Basics

PyHPO provides and easy interface to work with the Human Phenotype Ontology. The main interface is the Ontology object, which must be instantiated once. Ontology is designed as a singleton, so the same instance can be used across different modules.

Ontology

Ontology can be instantiated with the default master data, simply by calling

from pyhpo import Ontology

_ = Ontology()

It can now be used across all modules. Imagine the following source code:

/mymodule
  |- foo.py
  |- bar.py
  |- main.py

foo.py:

from pyhpo import Ontology

def ontology_len():
    print(len(Ontology))

bar.py:

from pyhpo import Ontology

def get_term_name(term_id: int) -> str:
    try:
        term = Ontology[term_id]
    except KeyError:
        print("Term not present in Ontology")
        return ""

main.py:

import foo
import bar

from pyhpo import Ontology

# This is the only time where the Ontology is instantiated.
_ = Ontology()

foo.ontology_len()
# ==> Prints the number of HPO terms in the Ontology

bar.get_term_name(118) # ==> "Phenotypical abnormality"

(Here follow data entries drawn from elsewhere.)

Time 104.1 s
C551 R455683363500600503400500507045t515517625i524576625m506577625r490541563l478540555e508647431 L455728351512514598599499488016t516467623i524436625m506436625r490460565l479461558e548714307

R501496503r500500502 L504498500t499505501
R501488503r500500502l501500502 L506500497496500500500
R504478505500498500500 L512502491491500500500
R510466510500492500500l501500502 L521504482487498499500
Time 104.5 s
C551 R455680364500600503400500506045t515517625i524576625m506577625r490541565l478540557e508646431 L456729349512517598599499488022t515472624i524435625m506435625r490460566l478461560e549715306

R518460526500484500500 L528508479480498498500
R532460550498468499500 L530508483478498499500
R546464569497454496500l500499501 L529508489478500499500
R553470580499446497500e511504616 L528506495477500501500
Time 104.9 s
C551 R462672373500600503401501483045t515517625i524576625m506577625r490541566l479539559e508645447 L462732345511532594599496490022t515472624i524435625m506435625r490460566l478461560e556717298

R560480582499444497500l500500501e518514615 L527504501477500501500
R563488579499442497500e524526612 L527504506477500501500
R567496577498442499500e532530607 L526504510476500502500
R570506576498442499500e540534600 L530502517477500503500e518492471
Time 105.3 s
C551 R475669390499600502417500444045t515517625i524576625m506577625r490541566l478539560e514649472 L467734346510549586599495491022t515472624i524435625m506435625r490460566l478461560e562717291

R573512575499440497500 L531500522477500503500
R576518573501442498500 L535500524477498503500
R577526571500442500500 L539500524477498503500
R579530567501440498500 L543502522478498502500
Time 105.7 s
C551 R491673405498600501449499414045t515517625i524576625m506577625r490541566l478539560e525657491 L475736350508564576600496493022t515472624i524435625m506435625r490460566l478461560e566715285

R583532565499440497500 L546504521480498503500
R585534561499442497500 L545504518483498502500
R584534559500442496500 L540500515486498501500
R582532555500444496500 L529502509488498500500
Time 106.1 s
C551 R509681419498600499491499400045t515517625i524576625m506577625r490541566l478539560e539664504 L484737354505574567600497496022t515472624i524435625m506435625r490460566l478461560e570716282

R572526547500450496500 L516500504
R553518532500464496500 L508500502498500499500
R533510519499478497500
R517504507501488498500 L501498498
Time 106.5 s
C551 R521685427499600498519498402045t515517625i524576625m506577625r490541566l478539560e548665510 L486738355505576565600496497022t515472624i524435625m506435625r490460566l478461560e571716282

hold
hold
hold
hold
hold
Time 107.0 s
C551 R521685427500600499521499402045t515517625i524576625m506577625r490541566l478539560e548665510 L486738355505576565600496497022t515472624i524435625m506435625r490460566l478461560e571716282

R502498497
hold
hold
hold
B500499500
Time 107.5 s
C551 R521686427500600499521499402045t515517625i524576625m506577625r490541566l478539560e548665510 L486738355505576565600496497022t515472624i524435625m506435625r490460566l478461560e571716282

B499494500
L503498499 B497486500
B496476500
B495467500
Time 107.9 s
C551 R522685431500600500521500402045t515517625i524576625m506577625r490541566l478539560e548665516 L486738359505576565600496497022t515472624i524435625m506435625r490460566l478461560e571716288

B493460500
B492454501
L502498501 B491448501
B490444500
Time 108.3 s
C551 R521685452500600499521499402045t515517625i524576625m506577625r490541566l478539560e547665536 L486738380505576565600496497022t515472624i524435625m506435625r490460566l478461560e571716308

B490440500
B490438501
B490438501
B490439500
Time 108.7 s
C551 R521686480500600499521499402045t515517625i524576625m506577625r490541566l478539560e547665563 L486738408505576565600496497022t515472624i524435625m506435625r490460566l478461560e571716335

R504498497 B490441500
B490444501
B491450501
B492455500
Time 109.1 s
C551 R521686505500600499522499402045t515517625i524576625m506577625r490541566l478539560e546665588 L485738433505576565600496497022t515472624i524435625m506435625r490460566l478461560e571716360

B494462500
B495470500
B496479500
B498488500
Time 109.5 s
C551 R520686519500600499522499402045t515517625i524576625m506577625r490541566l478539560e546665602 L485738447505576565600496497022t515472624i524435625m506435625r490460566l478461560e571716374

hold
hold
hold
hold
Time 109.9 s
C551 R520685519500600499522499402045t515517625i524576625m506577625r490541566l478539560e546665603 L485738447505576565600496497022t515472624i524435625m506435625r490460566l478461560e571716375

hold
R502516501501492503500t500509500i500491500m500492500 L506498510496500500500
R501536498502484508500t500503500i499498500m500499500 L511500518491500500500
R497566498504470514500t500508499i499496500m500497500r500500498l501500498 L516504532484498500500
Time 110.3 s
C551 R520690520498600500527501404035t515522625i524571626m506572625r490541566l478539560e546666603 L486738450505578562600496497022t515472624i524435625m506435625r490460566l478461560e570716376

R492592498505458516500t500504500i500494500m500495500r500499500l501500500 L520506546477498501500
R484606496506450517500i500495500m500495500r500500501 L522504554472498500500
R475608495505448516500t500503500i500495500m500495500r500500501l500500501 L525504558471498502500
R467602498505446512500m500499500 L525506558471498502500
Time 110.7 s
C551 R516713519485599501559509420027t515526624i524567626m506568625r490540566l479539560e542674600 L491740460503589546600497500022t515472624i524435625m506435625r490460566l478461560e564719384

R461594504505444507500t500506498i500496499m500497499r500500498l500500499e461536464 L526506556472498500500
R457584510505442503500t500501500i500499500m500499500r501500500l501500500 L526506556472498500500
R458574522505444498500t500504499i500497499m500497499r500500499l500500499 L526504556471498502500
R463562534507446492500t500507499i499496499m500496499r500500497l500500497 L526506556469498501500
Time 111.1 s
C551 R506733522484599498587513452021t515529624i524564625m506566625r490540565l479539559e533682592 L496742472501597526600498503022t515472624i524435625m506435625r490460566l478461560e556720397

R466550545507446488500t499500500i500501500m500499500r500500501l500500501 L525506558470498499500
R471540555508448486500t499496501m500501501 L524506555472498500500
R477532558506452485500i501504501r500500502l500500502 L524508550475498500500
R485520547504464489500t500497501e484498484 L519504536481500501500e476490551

This code works as expected, the Ontology singleton is shared across all modules and submodules. It must be instantiated only once. Other modules only need to import the Ontology object.

By default, Ontology() will load the HPO version provided along with the library (see the Masterdata section for details about how to update or change the masterdata.

The Ontology holds references to all HPO terms, genes and diseases. Since terms are the most common use-case, Ontology allows easy subsetting to retrieve terms. For this, use the integer form of the HPO-Term ID:

from pyhpo import Ontology
_ = Ontology()

term = Ontology[118] # ==> returns term `HP:0000118`

Alternatively, terms can be retrieved by using the full HPO-Term ID:

from pyhpo import Ontology
_ = Ontology()

term = Ontology.get_hpo_object("HP:0000118") # ==> returns term `HP:0000118`

The Ontology can also be used as an iterator, it iterates all HPO-Terms in random order:

from pyhpo import Ontology
_ = Ontology()

for term in Ontology:
    print(term)

HPOTerm

Another object that is a key part of PyHPO are the HPO Terms. HPOTerms are the building block of the ontology and provide a lot of relevant functionality. They hold references to all their ancestor and child terms, allowing a fast traversal of individual arms of the ontology.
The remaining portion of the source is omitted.